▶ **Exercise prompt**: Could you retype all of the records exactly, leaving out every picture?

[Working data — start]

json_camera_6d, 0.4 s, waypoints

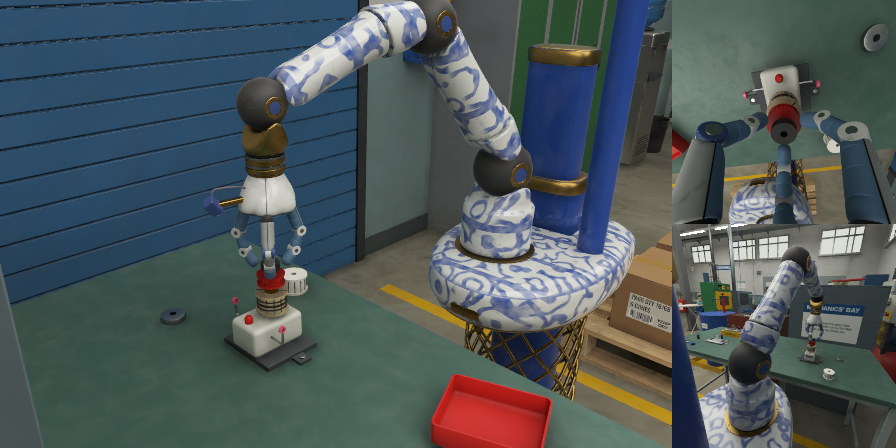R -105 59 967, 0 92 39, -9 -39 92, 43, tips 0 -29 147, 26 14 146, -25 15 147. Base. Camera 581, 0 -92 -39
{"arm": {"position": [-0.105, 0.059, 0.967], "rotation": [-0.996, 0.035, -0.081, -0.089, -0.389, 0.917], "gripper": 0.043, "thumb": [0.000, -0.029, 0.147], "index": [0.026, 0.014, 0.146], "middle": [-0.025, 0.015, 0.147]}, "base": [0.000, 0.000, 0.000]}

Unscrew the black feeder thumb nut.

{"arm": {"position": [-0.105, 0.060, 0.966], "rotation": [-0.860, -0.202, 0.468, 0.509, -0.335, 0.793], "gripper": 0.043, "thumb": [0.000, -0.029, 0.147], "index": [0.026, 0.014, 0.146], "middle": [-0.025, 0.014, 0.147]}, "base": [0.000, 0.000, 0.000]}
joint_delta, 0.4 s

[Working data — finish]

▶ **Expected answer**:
json_camera_6d, 0.4 s, waypoints

R -105 59 967, 0 92 39, -9 -39 92, 43, tips 0 -29 147, 26 14 146, -25 15 147. Base. Camera 581, 0 -92 -39
{"arm": {"position": [-0.105, 0.059, 0.967], "rotation": [-0.996, 0.035, -0.081, -0.089, -0.389, 0.917], "gripper": 0.043, "thumb": [0.000, -0.029, 0.147], "index": [0.026, 0.014, 0.146], "middle": [-0.025, 0.015, 0.147]}, "base": [0.000, 0.000, 0.000]}

Unscrew the black feeder thumb nut.

{"arm": {"position": [-0.105, 0.060, 0.966], "rotation": [-0.860, -0.202, 0.468, 0.509, -0.335, 0.793], "gripper": 0.043, "thumb": [0.000, -0.029, 0.147], "index": [0.026, 0.014, 0.146], "middle": [-0.025, 0.014, 0.147]}, "base": [0.000, 0.000, 0.000]}
joint_delta, 0.4 s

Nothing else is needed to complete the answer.